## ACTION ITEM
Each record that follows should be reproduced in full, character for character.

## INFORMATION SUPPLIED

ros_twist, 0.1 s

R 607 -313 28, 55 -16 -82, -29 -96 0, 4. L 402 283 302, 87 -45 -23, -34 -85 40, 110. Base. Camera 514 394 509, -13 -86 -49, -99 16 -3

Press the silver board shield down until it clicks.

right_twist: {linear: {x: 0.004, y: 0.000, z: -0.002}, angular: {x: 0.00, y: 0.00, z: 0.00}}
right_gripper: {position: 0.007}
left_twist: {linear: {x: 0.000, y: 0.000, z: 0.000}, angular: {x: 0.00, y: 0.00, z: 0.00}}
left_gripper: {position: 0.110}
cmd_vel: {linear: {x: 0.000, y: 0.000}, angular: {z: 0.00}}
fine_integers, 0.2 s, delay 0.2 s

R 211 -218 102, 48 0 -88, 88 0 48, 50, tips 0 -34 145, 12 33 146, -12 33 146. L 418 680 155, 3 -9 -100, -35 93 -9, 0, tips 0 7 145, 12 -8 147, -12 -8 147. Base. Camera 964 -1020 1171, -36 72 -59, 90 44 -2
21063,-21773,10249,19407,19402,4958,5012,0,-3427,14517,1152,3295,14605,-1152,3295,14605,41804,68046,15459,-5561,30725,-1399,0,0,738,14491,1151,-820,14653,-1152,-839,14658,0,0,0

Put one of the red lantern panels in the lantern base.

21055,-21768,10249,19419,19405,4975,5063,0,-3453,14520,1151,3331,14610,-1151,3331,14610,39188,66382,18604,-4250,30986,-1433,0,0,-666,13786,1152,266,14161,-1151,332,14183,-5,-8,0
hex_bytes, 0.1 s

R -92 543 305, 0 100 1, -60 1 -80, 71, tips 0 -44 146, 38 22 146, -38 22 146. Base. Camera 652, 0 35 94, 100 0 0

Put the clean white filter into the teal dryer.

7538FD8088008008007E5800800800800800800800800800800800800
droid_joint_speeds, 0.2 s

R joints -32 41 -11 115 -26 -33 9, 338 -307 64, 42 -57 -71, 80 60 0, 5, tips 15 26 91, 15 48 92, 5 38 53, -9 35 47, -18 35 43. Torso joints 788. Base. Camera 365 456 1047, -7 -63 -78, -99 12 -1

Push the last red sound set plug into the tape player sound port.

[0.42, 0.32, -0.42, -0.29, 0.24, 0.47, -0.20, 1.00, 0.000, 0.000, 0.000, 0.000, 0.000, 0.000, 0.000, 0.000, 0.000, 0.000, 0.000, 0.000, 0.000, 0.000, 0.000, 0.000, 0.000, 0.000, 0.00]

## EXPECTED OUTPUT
ros_twist, 0.1 s

R 607 -313 28, 55 -16 -82, -29 -96 0, 4. L 402 283 302, 87 -45 -23, -34 -85 40, 110. Base. Camera 514 394 509, -13 -86 -49, -99 16 -3

Press the silver board shield down until it clicks.

right_twist: {linear: {x: 0.004, y: 0.000, z: -0.002}, angular: {x: 0.00, y: 0.00, z: 0.00}}
right_gripper: {position: 0.007}
left_twist: {linear: {x: 0.000, y: 0.000, z: 0.000}, angular: {x: 0.00, y: 0.00, z: 0.00}}
left_gripper: {position: 0.110}
cmd_vel: {linear: {x: 0.000, y: 0.000}, angular: {z: 0.00}}
fine_integers, 0.2 s, delay 0.2 s

R 211 -218 102, 48 0 -88, 88 0 48, 50, tips 0 -34 145, 12 33 146, -12 33 146. L 418 680 155, 3 -9 -100, -35 93 -9, 0, tips 0 7 145, 12 -8 147, -12 -8 147. Base. Camera 964 -1020 1171, -36 72 -59, 90 44 -2
21063,-21773,10249,19407,19402,4958,5012,0,-3427,14517,1152,3295,14605,-1152,3295,14605,41804,68046,15459,-5561,30725,-1399,0,0,738,14491,1151,-820,14653,-1152,-839,14658,0,0,0

Put one of the red lantern panels in the lantern base.

21055,-21768,10249,19419,19405,4975,5063,0,-3453,14520,1151,3331,14610,-1151,3331,14610,39188,66382,18604,-4250,30986,-1433,0,0,-666,13786,1152,266,14161,-1151,332,14183,-5,-8,0
hex_bytes, 0.1 s

R -92 543 305, 0 100 1, -60 1 -80, 71, tips 0 -44 146, 38 22 146, -38 22 146. Base. Camera 652, 0 35 94, 100 0 0

Put the clean white filter into the teal dryer.

7538FD8088008008007E5800800800800800800800800800800800800
droid_joint_speeds, 0.2 s

R joints -32 41 -11 115 -26 -33 9, 338 -307 64, 42 -57 -71, 80 60 0, 5, tips 15 26 91, 15 48 92, 5 38 53, -9 35 47, -18 35 43. Torso joints 788. Base. Camera 365 456 1047, -7 -63 -78, -99 12 -1

Push the last red sound set plug into the tape player sound port.

[0.42, 0.32, -0.42, -0.29, 0.24, 0.47, -0.20, 1.00, 0.000, 0.000, 0.000, 0.000, 0.000, 0.000, 0.000, 0.000, 0.000, 0.000, 0.000, 0.000, 0.000, 0.000, 0.000, 0.000, 0.000, 0.000, 0.00]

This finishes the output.